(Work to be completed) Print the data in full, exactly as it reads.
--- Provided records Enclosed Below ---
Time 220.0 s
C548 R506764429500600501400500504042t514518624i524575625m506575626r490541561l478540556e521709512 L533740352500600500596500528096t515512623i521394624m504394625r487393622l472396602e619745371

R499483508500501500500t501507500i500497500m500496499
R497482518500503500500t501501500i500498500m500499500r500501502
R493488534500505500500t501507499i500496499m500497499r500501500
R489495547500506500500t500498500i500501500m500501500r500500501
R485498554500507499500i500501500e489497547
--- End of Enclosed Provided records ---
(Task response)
Time 220.0 s
C548 R506764429500600501400500504042t514518624i524575625m506575626r490541561l478540556e521709512 L533740352500600500596500528096t515512623i521394624m504394625r487393622l472396602e619745371

R499483508500501500500t501507500i500497500m500496499
R497482518500503500500t501501500i500498500m500499500r500501502
R493488534500505500500t501507499i500496499m500497499r500501500
R489495547500506500500t500498500i500501500m500501500r500500501
R485498554500507499500i500501500e489497547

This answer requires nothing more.